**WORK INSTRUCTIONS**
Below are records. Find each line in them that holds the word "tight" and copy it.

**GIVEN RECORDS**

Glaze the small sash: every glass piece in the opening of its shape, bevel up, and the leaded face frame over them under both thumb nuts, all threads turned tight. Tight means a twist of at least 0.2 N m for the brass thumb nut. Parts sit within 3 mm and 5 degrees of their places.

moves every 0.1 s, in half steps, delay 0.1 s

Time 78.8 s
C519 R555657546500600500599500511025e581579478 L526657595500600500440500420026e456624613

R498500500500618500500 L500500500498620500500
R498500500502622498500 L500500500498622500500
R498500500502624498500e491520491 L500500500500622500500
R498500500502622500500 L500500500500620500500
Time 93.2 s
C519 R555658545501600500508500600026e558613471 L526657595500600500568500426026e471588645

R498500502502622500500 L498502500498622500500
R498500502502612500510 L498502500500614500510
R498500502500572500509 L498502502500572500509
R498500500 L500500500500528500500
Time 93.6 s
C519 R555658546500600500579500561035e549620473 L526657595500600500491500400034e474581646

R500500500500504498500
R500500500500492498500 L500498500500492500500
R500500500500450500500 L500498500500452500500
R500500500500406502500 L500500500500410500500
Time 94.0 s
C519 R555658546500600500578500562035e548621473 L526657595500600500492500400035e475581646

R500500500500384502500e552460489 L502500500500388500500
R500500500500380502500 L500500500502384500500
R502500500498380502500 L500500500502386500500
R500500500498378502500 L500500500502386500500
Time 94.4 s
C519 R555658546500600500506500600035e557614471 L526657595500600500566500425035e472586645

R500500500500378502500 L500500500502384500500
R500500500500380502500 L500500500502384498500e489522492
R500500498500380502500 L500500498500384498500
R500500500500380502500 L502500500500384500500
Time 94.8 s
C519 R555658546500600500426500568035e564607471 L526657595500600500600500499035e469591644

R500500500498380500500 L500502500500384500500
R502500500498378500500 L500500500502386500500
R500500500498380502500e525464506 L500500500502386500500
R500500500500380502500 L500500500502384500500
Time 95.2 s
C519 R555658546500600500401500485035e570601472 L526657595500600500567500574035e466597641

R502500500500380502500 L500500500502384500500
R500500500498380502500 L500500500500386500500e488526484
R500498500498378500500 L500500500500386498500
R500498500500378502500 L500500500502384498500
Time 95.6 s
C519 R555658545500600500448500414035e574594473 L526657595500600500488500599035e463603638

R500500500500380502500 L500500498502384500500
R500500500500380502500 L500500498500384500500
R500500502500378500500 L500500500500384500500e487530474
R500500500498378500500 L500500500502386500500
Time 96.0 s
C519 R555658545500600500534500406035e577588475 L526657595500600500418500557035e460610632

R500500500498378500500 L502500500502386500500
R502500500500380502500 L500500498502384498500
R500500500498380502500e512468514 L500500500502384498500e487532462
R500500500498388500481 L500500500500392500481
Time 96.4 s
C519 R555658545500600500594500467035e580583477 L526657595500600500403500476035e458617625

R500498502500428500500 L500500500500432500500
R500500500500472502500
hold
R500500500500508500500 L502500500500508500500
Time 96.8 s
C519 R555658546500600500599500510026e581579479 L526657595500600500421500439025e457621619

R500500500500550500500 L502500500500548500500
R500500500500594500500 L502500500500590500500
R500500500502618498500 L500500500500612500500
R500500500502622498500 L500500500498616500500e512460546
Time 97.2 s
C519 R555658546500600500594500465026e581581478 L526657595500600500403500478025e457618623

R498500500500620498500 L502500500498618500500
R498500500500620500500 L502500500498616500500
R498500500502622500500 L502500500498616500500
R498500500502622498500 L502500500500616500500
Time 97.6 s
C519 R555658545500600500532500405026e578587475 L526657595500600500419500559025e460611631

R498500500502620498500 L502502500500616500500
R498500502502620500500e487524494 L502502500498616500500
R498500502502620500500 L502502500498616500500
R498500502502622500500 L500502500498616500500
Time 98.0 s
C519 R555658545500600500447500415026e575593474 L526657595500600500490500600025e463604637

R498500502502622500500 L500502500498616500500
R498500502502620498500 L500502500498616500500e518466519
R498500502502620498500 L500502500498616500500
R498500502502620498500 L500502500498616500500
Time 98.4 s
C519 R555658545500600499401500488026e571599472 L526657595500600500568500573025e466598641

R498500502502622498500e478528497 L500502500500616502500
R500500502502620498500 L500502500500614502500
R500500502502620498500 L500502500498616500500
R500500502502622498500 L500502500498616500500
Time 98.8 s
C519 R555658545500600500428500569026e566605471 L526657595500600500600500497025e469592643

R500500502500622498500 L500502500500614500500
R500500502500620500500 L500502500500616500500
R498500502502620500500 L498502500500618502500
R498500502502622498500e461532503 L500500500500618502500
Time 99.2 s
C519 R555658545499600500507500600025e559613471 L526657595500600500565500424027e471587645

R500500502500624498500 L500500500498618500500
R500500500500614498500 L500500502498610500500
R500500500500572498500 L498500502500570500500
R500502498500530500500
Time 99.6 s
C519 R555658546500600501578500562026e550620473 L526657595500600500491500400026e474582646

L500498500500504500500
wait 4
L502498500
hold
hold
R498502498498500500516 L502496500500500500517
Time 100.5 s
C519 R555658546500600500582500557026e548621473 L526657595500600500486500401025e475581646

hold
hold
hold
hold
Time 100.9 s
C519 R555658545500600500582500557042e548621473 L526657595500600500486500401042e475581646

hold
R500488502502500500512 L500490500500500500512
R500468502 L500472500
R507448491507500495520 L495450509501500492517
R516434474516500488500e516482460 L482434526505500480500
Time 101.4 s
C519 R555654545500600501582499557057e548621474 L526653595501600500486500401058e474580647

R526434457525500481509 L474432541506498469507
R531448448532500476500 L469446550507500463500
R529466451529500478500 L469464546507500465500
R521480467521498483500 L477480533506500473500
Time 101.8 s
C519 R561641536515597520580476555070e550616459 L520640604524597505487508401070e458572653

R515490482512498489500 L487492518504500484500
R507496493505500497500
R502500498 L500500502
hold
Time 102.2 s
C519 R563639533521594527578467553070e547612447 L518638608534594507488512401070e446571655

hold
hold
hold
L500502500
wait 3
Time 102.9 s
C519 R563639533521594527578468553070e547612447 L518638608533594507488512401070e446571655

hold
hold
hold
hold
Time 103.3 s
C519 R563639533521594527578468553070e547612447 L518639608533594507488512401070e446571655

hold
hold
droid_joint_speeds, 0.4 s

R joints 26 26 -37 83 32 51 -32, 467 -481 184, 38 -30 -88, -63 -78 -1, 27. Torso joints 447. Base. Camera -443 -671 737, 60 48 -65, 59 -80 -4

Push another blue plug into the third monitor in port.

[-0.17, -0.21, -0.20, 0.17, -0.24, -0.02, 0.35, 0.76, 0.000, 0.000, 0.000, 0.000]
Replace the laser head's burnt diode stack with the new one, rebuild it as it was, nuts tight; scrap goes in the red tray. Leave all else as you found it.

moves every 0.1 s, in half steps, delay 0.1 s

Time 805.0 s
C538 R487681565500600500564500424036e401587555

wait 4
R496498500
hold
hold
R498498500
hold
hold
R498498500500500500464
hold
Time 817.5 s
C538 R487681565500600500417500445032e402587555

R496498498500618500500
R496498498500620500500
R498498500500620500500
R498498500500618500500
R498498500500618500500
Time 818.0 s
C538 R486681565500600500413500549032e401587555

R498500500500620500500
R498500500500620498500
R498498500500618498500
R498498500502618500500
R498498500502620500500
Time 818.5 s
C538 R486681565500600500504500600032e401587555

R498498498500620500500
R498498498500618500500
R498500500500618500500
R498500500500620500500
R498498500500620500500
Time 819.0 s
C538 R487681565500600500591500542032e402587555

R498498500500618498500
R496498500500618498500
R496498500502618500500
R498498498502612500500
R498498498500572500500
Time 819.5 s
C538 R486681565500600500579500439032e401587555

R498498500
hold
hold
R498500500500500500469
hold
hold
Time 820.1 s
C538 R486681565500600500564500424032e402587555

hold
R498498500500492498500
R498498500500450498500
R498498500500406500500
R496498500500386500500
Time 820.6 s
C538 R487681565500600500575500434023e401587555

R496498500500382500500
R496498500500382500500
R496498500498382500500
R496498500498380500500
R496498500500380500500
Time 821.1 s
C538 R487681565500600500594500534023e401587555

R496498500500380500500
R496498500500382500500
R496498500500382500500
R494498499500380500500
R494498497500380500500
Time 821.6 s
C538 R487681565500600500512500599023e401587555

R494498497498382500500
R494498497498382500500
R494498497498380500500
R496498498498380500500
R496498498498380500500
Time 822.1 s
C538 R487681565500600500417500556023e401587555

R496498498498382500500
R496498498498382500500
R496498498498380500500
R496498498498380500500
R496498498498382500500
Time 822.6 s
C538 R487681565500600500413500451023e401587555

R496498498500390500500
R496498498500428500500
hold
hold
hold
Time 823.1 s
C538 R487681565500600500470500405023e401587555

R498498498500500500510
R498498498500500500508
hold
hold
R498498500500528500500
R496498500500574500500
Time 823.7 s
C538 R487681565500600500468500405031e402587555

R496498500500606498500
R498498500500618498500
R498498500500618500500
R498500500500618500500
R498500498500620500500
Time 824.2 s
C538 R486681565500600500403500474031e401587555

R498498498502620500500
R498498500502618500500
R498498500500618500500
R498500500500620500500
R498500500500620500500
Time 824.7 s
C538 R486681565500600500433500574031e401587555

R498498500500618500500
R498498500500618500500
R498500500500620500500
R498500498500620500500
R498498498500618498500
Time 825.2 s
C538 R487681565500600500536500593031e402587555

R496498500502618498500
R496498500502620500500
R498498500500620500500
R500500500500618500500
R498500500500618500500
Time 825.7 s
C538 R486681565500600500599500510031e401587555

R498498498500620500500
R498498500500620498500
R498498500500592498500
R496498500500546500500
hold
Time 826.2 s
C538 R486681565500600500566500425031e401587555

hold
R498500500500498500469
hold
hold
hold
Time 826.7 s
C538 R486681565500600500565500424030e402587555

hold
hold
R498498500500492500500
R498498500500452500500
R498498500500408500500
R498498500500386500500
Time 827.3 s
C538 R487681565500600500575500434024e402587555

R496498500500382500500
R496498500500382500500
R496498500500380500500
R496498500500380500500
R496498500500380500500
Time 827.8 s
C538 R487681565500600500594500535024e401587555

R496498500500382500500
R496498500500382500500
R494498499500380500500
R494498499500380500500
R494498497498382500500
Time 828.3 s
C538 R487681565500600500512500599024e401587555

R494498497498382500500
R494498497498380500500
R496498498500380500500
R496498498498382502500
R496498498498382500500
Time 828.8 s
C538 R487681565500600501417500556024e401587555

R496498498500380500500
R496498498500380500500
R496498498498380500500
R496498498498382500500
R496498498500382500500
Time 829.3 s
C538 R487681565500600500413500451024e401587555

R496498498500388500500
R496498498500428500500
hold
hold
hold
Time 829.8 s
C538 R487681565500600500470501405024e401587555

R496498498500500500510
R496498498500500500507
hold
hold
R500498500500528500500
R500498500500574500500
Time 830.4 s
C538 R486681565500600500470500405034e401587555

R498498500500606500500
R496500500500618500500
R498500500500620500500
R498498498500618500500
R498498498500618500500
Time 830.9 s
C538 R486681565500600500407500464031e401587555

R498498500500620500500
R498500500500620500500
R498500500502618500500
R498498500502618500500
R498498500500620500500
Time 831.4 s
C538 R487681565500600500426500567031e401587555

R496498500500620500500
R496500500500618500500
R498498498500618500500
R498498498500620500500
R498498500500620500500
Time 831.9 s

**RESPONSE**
Glaze the small sash: every glass piece in the opening of its shape, bevel up, and the leaded face frame over them under both thumb nuts, all threads turned tight. Tight means a twist of at least 0.2 N m for the brass thumb nut. Parts sit within 3 mm and 5 degrees of their places.
Replace the laser head's burnt diode stack with the new one, rebuild it as it was, nuts tight; scrap goes in the red tray. Leave all else as you found it.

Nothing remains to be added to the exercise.